Terbukti bahwa sebagai umat islam kita diperintahkan untuk saling memaafkan, memaafkan itu penting dan berpengaruh positif bagi kehidupan kita sehari hari.
Definisi hidup yang tenang itu berbeda pada setiap orang, akan tetapi setiap orang pasti menginginkan hidupnya merasa tenang dan terhindar dari berbagai macam masalah. Dengan memaafkan, kita dapat terhindar dari konflik sosial. Karena bagaimanapun manusia itu makhluk sosial dan pasti membutuhkan satu sama lain. Maka dari itu, memaafkan dapat membuat hidup kita terasa tenang.
Memaafkan itu memang bukan proses yang mudah dilakukan oleh setiap orang, untuk itu kita bisa memulainya dari dalam diri kita sebelum memaafkan orang lain. Kita bisa memulainya dengan mendekatkan diri kepada tuhan, introspeksi diri, menrima masukan-masukan dari orang-orang di sekitar, mulai memperbaiki kesalahan, kemudian menjadikan kejadian yang kita alami sebagai bahan evaluasi kedepannya, dan berpasrah diri kepada tuhan.
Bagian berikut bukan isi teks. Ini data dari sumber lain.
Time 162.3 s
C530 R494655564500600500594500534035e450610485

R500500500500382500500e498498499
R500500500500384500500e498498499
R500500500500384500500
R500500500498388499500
Setelah kita berhasil menata diri kita dengan baik, kemudian baru kita mulai memaafkan kesalahan orang lain demi mencapai ketenangan hidup.
Penulis : Nopi Sri Melati Putri
Referensi
- Alentina, C. (Desember, 2016). MEMAAFKAN (FORGIVENESS) DALAM KONFLIK HUBUNGAN PERSAHABATAN. Jurnal Ilmiah Psikologi, Vol 9, No 2.
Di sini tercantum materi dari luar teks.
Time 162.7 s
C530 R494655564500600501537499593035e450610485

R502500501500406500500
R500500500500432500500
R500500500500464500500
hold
- Ulin Nihayah, d. (2021). Konsep Memaafkan dalam Psikologi Positif. Indonesian Journal of Counseling and Development, Vol 3, No 2.
- Yogi Kusprayogi, F. N. (November, 2016). Kerendahhatian dan Pemaafan pada Mahasiswa. PSIKOHUMANIORA: Jurnal Penelitian Psikologi, Vol 1, No 1 22-29.